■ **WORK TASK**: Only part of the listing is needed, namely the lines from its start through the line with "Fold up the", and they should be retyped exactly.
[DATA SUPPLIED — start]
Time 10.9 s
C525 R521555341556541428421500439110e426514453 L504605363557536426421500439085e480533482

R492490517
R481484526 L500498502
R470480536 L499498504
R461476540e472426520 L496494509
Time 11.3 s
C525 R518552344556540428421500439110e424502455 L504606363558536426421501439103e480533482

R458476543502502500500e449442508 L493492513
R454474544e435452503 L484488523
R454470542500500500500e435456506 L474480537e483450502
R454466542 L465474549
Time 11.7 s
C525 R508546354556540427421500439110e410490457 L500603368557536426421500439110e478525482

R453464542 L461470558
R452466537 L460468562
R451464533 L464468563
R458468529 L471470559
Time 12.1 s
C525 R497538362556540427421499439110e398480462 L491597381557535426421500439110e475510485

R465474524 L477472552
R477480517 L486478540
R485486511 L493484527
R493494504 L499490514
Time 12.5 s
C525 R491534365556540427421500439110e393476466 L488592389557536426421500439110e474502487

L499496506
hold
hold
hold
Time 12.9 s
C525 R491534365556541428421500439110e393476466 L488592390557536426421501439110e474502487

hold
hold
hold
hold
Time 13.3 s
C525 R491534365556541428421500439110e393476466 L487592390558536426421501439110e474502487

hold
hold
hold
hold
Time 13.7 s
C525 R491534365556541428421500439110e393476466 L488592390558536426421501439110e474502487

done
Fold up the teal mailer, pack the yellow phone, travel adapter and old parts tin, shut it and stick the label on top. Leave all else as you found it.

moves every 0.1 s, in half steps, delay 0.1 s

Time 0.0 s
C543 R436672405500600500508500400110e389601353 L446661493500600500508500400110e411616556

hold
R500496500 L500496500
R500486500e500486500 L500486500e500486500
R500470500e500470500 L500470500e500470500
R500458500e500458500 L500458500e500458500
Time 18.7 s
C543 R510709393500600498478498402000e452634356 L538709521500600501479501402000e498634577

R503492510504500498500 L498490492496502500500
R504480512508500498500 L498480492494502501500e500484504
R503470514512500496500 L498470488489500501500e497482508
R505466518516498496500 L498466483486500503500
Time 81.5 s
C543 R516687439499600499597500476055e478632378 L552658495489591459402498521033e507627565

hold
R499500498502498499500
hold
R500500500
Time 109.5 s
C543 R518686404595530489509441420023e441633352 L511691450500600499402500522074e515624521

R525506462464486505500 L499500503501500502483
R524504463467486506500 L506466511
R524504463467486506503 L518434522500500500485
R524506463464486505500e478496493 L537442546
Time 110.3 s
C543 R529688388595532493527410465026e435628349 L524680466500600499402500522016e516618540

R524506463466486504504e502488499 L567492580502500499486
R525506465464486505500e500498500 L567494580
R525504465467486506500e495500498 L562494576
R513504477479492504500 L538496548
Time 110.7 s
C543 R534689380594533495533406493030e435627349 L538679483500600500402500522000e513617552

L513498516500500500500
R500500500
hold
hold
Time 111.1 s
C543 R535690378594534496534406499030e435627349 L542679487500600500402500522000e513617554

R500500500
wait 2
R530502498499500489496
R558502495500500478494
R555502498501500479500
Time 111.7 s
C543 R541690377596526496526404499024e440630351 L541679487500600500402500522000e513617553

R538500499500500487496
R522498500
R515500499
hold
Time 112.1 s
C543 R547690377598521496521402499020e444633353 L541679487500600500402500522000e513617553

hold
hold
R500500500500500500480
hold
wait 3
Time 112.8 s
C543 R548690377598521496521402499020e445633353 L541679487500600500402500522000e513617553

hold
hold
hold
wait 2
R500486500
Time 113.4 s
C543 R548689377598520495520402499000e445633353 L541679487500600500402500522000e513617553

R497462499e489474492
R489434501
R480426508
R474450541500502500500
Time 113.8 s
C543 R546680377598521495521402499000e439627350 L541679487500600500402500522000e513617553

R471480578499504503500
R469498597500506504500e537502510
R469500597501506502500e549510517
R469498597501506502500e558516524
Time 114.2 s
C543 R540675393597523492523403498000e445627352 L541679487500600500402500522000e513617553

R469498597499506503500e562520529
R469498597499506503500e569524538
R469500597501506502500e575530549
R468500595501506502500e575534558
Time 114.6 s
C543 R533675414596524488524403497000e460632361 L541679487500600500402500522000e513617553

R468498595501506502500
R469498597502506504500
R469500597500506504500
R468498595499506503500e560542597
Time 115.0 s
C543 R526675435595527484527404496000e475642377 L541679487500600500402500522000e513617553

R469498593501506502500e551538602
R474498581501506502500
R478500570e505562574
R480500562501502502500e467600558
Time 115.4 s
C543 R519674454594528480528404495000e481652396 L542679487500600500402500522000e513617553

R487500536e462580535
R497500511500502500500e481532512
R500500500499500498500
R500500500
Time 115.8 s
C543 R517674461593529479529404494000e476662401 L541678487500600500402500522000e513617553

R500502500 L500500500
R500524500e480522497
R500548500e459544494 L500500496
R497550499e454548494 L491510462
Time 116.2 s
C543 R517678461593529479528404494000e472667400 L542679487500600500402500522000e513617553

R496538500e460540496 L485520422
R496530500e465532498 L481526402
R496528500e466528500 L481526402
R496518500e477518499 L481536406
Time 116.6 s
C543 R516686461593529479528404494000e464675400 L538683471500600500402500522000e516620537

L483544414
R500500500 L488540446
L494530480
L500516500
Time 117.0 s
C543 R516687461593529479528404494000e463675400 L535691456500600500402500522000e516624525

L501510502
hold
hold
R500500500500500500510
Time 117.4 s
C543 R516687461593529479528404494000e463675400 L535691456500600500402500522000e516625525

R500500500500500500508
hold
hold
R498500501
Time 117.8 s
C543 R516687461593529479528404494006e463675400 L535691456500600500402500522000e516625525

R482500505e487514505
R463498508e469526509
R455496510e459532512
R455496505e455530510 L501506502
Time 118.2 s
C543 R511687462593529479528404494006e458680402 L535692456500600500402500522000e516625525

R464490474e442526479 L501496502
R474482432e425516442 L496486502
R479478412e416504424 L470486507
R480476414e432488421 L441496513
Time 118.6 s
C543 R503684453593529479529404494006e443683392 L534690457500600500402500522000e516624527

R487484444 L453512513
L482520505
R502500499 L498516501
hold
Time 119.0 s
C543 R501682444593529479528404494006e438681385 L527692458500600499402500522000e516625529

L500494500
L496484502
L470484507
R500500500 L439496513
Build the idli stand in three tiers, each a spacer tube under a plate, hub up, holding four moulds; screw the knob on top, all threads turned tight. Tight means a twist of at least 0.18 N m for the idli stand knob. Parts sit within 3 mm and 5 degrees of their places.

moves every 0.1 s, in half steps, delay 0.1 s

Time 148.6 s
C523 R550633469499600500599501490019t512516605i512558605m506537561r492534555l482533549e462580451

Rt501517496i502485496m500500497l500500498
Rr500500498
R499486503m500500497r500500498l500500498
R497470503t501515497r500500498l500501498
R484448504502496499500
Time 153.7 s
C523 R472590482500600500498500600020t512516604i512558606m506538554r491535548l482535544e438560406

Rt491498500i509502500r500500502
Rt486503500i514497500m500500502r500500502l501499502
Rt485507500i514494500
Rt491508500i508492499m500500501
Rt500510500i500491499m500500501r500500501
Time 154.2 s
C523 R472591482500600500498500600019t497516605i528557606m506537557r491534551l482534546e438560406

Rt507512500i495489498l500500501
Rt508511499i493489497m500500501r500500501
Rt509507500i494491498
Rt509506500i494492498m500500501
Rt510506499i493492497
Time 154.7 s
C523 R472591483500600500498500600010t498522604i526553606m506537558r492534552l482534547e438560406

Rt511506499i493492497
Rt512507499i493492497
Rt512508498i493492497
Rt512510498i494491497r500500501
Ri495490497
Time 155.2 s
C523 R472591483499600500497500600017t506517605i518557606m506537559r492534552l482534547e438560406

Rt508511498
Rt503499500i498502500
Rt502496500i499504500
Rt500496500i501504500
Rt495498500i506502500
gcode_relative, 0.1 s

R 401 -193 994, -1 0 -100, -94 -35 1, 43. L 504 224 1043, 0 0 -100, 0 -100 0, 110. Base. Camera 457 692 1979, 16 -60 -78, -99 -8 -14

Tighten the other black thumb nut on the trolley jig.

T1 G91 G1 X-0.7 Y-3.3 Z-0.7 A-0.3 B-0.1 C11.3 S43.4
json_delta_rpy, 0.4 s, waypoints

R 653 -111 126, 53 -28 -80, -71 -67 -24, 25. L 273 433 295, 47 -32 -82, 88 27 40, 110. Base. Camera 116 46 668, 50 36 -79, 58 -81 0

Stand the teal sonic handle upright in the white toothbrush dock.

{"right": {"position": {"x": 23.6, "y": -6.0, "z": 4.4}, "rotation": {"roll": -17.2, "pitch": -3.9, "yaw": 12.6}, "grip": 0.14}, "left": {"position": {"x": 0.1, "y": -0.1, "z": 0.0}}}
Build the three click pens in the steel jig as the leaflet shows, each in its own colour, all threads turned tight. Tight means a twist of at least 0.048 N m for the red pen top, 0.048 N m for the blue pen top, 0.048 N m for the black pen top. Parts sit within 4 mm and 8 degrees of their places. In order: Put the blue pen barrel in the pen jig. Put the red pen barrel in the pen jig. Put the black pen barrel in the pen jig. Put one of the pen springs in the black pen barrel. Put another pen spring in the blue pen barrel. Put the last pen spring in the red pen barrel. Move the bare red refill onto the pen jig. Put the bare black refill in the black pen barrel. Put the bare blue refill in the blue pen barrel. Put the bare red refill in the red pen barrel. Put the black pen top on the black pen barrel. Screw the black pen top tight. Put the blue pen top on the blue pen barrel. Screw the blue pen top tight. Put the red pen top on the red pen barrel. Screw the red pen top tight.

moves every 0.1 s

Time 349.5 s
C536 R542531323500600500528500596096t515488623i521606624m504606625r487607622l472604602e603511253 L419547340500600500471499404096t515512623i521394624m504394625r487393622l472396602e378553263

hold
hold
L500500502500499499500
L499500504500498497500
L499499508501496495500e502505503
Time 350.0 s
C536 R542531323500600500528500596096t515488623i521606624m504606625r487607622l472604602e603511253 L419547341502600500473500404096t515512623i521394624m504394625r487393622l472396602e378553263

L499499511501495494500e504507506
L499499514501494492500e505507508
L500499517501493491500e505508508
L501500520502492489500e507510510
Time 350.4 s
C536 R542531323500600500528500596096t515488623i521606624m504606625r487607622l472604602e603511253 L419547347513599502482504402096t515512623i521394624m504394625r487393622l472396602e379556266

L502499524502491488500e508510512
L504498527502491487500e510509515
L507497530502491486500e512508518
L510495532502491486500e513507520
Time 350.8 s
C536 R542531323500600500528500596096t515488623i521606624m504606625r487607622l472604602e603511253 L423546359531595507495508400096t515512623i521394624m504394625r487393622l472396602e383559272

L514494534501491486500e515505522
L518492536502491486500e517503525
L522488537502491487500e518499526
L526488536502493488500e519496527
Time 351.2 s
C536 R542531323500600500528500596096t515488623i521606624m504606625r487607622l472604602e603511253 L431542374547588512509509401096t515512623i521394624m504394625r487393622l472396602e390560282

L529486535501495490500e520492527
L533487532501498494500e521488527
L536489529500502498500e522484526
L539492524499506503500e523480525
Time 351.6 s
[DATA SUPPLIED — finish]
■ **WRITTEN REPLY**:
Time 10.9 s
C525 R521555341556541428421500439110e426514453 L504605363557536426421500439085e480533482

R492490517
R481484526 L500498502
R470480536 L499498504
R461476540e472426520 L496494509
Time 11.3 s
C525 R518552344556540428421500439110e424502455 L504606363558536426421501439103e480533482

R458476543502502500500e449442508 L493492513
R454474544e435452503 L484488523
R454470542500500500500e435456506 L474480537e483450502
R454466542 L465474549
Time 11.7 s
C525 R508546354556540427421500439110e410490457 L500603368557536426421500439110e478525482

R453464542 L461470558
R452466537 L460468562
R451464533 L464468563
R458468529 L471470559
Time 12.1 s
C525 R497538362556540427421499439110e398480462 L491597381557535426421500439110e475510485

R465474524 L477472552
R477480517 L486478540
R485486511 L493484527
R493494504 L499490514
Time 12.5 s
C525 R491534365556540427421500439110e393476466 L488592389557536426421500439110e474502487

L499496506
hold
hold
hold
Time 12.9 s
C525 R491534365556541428421500439110e393476466 L488592390557536426421501439110e474502487

hold
hold
hold
hold
Time 13.3 s
C525 R491534365556541428421500439110e393476466 L487592390558536426421501439110e474502487

hold
hold
hold
hold
Time 13.7 s
C525 R491534365556541428421500439110e393476466 L488592390558536426421501439110e474502487

done
Fold up the teal mailer, pack the yellow phone, travel adapter and old parts tin, shut it and stick the label on top. Leave all else as you found it.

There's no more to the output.